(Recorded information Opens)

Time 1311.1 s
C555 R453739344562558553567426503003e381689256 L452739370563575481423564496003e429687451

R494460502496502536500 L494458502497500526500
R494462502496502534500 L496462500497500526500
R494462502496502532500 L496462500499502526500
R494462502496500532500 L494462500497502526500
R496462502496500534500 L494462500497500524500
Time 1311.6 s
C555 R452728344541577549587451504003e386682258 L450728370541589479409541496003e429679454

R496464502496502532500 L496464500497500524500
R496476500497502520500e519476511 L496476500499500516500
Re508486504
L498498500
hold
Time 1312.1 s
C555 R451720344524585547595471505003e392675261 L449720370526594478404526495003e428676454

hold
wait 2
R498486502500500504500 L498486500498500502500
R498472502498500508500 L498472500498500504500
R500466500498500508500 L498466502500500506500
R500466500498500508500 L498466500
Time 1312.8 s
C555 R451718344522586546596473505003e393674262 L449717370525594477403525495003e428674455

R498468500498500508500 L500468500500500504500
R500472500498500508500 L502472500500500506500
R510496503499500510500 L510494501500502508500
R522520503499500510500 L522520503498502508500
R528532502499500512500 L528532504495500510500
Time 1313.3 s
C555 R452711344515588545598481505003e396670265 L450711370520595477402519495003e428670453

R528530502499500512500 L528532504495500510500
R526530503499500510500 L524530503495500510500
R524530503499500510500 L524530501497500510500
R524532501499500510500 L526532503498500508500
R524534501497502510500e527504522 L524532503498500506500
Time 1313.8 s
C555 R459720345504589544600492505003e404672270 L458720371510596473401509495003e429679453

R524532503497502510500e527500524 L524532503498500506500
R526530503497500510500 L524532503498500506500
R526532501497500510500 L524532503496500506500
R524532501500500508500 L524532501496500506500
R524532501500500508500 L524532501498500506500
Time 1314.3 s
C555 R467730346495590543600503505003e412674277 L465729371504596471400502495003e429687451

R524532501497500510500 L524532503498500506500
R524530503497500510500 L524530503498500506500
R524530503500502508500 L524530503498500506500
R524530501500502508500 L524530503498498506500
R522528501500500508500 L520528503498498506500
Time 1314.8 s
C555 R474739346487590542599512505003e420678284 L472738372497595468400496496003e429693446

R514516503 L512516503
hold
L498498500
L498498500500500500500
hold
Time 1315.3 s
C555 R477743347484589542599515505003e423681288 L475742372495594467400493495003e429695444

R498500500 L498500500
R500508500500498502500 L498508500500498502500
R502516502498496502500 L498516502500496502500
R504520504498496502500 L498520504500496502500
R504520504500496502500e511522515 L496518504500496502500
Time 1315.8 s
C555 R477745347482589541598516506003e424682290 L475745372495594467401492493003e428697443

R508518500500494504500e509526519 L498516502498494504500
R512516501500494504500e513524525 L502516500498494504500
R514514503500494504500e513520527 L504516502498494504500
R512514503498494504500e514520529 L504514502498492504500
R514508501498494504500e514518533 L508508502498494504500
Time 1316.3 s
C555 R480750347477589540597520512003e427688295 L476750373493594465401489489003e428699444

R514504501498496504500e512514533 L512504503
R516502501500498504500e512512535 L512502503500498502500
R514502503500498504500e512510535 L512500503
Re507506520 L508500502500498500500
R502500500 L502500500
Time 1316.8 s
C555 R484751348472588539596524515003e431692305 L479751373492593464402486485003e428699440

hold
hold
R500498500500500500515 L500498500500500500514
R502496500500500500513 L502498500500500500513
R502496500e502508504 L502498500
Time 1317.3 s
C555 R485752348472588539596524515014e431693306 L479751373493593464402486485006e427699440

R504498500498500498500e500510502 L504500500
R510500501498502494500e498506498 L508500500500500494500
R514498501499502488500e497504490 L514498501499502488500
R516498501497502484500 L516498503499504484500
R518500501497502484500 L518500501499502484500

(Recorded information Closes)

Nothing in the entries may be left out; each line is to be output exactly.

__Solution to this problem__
Time 1311.1 s
C555 R453739344562558553567426503003e381689256 L452739370563575481423564496003e429687451

R494460502496502536500 L494458502497500526500
R494462502496502534500 L496462500497500526500
R494462502496502532500 L496462500499502526500
R494462502496500532500 L494462500497502526500
R496462502496500534500 L494462500497500524500
Time 1311.6 s
C555 R452728344541577549587451504003e386682258 L450728370541589479409541496003e429679454

R496464502496502532500 L496464500497500524500
R496476500497502520500e519476511 L496476500499500516500
Re508486504
L498498500
hold
Time 1312.1 s
C555 R451720344524585547595471505003e392675261 L449720370526594478404526495003e428676454

hold
wait 2
R498486502500500504500 L498486500498500502500
R498472502498500508500 L498472500498500504500
R500466500498500508500 L498466502500500506500
R500466500498500508500 L498466500
Time 1312.8 s
C555 R451718344522586546596473505003e393674262 L449717370525594477403525495003e428674455

R498468500498500508500 L500468500500500504500
R500472500498500508500 L502472500500500506500
R510496503499500510500 L510494501500502508500
R522520503499500510500 L522520503498502508500
R528532502499500512500 L528532504495500510500
Time 1313.3 s
C555 R452711344515588545598481505003e396670265 L450711370520595477402519495003e428670453

R528530502499500512500 L528532504495500510500
R526530503499500510500 L524530503495500510500
R524530503499500510500 L524530501497500510500
R524532501499500510500 L526532503498500508500
R524534501497502510500e527504522 L524532503498500506500
Time 1313.8 s
C555 R459720345504589544600492505003e404672270 L458720371510596473401509495003e429679453

R524532503497502510500e527500524 L524532503498500506500
R526530503497500510500 L524532503498500506500
R526532501497500510500 L524532503496500506500
R524532501500500508500 L524532501496500506500
R524532501500500508500 L524532501498500506500
Time 1314.3 s
C555 R467730346495590543600503505003e412674277 L465729371504596471400502495003e429687451

R524532501497500510500 L524532503498500506500
R524530503497500510500 L524530503498500506500
R524530503500502508500 L524530503498500506500
R524530501500502508500 L524530503498498506500
R522528501500500508500 L520528503498498506500
Time 1314.8 s
C555 R474739346487590542599512505003e420678284 L472738372497595468400496496003e429693446

R514516503 L512516503
hold
L498498500
L498498500500500500500
hold
Time 1315.3 s
C555 R477743347484589542599515505003e423681288 L475742372495594467400493495003e429695444

R498500500 L498500500
R500508500500498502500 L498508500500498502500
R502516502498496502500 L498516502500496502500
R504520504498496502500 L498520504500496502500
R504520504500496502500e511522515 L496518504500496502500
Time 1315.8 s
C555 R477745347482589541598516506003e424682290 L475745372495594467401492493003e428697443

R508518500500494504500e509526519 L498516502498494504500
R512516501500494504500e513524525 L502516500498494504500
R514514503500494504500e513520527 L504516502498494504500
R512514503498494504500e514520529 L504514502498492504500
R514508501498494504500e514518533 L508508502498494504500
Time 1316.3 s
C555 R480750347477589540597520512003e427688295 L476750373493594465401489489003e428699444

R514504501498496504500e512514533 L512504503
R516502501500498504500e512512535 L512502503500498502500
R514502503500498504500e512510535 L512500503
Re507506520 L508500502500498500500
R502500500 L502500500
Time 1316.8 s
C555 R484751348472588539596524515003e431692305 L479751373492593464402486485003e428699440

hold
hold
R500498500500500500515 L500498500500500500514
R502496500500500500513 L502498500500500500513
R502496500e502508504 L502498500
Time 1317.3 s
C555 R485752348472588539596524515014e431693306 L479751373493593464402486485006e427699440

R504498500498500498500e500510502 L504500500
R510500501498502494500e498506498 L508500500500500494500
R514498501499502488500e497504490 L514498501499502488500
R516498501497502484500 L516498503499504484500
R518500501497502484500 L518500501499502484500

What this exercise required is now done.